Travel bans may still affect expats
RELIEF: EXEMPTION ON FOREIGN EMPLOYMENT INCOME Concern remains that the 66-day reduction on the 183 days is not sufficient.
South African expats who were stuck in the country during the Covid-19 hard lockdown may still be adversely affected, despite a relaxation in the number of days they have to be physically outside South African to qualify for the R1.25 million tax exemption on foreign employment income.
National Treasury and the South African Revenue Service (Sars) proposed that the 183 days be reduced to 117 to compensate for the Level 5 and Level 4 lockdowns in South Africa, when they could not leave the country.
However, industry players noted that this amendment may not be sufficient because even if they could leave SA there were still other international travel bans.
Submissions to Treasury
Both the South African Institute of Tax Professionals (Sait) and the South African Institute of Chartered Accountants (Saica) made submissions to Treasury raising their concerns about potential adverse tax consequences for taxpayers despite the change.
The industry bodies noted the fact that they were not offered the opportunity to comment earlier on the change, as it was not included in the draft Taxation Laws Amendment Bill, nor was it part of the original tranche of Covid-19 tax relief.

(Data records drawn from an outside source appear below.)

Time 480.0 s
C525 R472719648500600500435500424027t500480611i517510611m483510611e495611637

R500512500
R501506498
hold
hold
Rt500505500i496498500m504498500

Their concerns forced them to make the submissions outside of the normal legislative process.
The Sait personal income and employment tax work group says in its submission that foreign-sourced employment income earned between March 1, 2020 and February 28, 2021 and beyond would ordinarily have been tax exempt.
“However, as a result of the various lockdown regulations, the same foreign-sourced employment income would not be exempt due to the inability to meet the 183-day requirement.”
‘Complicated’
Sait adds that the premise on which the calculation is based (the 66 days) is that South African tax residents were prevented from leaving SA to take up employment abroad during lockdown Levels 5 and 4. However, the SA lockdown was “complicated”, and continues to be, by travel bans that were implemented worldwide.
“These foreign country lockdowns or travel bans resulted in many individuals being unable to leave or enter SA to perform their duties in the country of residence; in the country where they were assigned; or in the country where their employer is incorporated.”
David Warneke, chair of Saica’s national tax committee, says in its submission that although it appreciates the late relaxation of the number of days rule, the concern remains that the 66-day reduction on the 183 days is not sufficient.
It was not easy for many individuals to leave SA
Limited flights
“It was not that easy [or affordable] for many individuals to leave SA during the Level 3 lockdown, as there were a restricted number of fl ights during that time.”
He added that even if people were able to leave SA, they were unable to enter the countries where they were working due to travel bans imposed in those countries.
Both Saica and Sait referred to travel restrictions in Italy, Mexico, and Saudi Arabia, and some Chinese employers requesting South Africans not to return from their annual Christmas holidays in January.